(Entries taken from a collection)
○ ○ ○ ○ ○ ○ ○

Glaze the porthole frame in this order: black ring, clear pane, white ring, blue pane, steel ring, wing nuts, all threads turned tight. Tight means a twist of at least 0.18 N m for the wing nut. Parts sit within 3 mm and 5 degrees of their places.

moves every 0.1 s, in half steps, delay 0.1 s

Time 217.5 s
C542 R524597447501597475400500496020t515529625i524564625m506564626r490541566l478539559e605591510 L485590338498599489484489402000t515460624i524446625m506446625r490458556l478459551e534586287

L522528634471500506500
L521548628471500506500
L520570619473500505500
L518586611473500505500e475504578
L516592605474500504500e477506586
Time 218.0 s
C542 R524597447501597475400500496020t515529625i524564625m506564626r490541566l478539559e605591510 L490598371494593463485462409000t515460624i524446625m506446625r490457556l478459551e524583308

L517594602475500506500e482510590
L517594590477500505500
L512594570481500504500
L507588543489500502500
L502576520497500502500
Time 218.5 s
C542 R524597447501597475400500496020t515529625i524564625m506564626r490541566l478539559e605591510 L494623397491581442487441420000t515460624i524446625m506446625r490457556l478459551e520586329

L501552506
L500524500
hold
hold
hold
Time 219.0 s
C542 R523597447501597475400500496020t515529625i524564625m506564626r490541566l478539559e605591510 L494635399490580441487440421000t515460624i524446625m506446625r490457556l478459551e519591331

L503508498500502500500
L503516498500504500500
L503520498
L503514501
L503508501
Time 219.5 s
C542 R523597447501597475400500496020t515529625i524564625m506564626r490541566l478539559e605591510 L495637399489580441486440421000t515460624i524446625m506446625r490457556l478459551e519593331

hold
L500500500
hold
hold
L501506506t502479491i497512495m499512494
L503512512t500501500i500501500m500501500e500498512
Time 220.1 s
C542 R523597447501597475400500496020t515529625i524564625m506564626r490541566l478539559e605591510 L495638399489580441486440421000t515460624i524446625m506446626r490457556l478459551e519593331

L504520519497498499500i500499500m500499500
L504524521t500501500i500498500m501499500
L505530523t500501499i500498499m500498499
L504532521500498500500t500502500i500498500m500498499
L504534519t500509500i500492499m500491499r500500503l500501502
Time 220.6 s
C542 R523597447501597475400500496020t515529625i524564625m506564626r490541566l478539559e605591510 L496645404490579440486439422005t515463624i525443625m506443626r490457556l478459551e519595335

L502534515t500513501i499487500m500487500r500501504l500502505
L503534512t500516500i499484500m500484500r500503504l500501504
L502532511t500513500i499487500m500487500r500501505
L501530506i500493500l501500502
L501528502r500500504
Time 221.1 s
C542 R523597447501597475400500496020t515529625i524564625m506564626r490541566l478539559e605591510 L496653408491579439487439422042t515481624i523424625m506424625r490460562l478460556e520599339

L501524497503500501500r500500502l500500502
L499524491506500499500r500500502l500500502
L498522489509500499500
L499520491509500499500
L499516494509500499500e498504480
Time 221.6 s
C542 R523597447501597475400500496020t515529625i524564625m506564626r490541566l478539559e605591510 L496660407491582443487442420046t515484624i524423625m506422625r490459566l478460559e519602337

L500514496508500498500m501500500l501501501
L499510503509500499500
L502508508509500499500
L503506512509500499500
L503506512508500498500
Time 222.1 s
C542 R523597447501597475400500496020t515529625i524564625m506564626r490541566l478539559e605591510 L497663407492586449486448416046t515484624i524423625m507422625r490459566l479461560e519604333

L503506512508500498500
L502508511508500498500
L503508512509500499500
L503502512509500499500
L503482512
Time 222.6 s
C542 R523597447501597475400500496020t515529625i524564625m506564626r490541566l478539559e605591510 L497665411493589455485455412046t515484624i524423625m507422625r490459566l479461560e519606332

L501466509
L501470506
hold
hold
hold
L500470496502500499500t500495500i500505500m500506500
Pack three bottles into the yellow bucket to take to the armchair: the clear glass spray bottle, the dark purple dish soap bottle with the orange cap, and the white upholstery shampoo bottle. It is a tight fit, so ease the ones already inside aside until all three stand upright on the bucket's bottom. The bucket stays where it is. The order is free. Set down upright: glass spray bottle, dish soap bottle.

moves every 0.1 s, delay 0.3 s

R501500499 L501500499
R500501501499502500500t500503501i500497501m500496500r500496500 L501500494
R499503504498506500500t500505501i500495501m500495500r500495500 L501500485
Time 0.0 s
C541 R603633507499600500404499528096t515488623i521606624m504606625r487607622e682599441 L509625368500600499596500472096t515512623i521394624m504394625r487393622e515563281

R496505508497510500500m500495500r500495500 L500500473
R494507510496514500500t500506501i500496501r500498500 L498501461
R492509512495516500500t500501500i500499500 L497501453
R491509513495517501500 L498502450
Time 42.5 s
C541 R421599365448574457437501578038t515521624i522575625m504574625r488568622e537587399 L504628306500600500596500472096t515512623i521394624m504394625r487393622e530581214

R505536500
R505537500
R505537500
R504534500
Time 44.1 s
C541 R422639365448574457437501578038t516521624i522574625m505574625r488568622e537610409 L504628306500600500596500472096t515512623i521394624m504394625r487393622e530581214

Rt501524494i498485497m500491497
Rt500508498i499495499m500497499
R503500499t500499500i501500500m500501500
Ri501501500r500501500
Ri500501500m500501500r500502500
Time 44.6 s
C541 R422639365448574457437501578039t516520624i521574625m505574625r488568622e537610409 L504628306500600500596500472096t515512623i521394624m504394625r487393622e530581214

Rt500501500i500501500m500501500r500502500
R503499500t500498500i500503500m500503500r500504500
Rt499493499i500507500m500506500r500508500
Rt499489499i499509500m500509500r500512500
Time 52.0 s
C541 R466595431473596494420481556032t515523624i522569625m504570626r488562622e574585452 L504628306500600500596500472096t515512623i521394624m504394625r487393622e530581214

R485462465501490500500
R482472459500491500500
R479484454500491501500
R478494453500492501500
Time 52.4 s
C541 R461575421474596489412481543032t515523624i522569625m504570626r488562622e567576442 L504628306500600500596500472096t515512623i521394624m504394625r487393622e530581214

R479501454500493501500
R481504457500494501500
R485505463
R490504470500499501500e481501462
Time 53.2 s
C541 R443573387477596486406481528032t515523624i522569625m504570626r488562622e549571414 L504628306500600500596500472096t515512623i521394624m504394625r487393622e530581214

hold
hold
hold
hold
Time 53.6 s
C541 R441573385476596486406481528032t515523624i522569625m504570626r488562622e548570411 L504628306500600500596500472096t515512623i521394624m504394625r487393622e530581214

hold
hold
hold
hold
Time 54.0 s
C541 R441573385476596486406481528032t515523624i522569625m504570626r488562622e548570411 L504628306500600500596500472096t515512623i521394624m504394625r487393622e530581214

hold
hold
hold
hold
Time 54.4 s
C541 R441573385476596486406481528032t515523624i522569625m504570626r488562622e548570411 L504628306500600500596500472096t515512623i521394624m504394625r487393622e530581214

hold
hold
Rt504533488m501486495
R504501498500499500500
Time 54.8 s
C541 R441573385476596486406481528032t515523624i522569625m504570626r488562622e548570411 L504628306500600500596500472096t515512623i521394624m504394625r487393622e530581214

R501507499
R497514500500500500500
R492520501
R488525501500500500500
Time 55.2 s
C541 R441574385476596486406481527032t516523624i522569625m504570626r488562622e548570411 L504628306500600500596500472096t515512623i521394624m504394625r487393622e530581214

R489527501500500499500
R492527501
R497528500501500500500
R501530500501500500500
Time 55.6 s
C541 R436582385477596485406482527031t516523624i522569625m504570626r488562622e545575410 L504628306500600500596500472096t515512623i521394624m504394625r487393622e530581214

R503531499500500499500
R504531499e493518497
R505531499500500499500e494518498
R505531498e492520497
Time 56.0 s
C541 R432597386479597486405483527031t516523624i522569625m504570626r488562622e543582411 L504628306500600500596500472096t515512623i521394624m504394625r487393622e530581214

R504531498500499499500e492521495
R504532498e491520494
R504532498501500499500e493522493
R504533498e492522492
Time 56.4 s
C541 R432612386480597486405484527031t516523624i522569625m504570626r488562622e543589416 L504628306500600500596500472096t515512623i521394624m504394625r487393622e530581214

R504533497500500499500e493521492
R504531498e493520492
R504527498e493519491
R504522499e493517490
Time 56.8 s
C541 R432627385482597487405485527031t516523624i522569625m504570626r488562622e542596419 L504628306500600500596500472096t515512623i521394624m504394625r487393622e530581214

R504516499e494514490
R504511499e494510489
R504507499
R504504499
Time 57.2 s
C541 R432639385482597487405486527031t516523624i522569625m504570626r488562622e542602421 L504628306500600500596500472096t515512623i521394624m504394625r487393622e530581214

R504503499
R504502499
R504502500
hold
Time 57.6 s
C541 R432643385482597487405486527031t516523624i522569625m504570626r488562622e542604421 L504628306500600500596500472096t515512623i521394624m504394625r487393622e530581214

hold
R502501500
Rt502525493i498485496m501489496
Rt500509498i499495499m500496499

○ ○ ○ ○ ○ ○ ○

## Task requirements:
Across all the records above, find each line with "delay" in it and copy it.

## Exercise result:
moves every 0.1 s, in half steps, delay 0.1 s
moves every 0.1 s, delay 0.3 s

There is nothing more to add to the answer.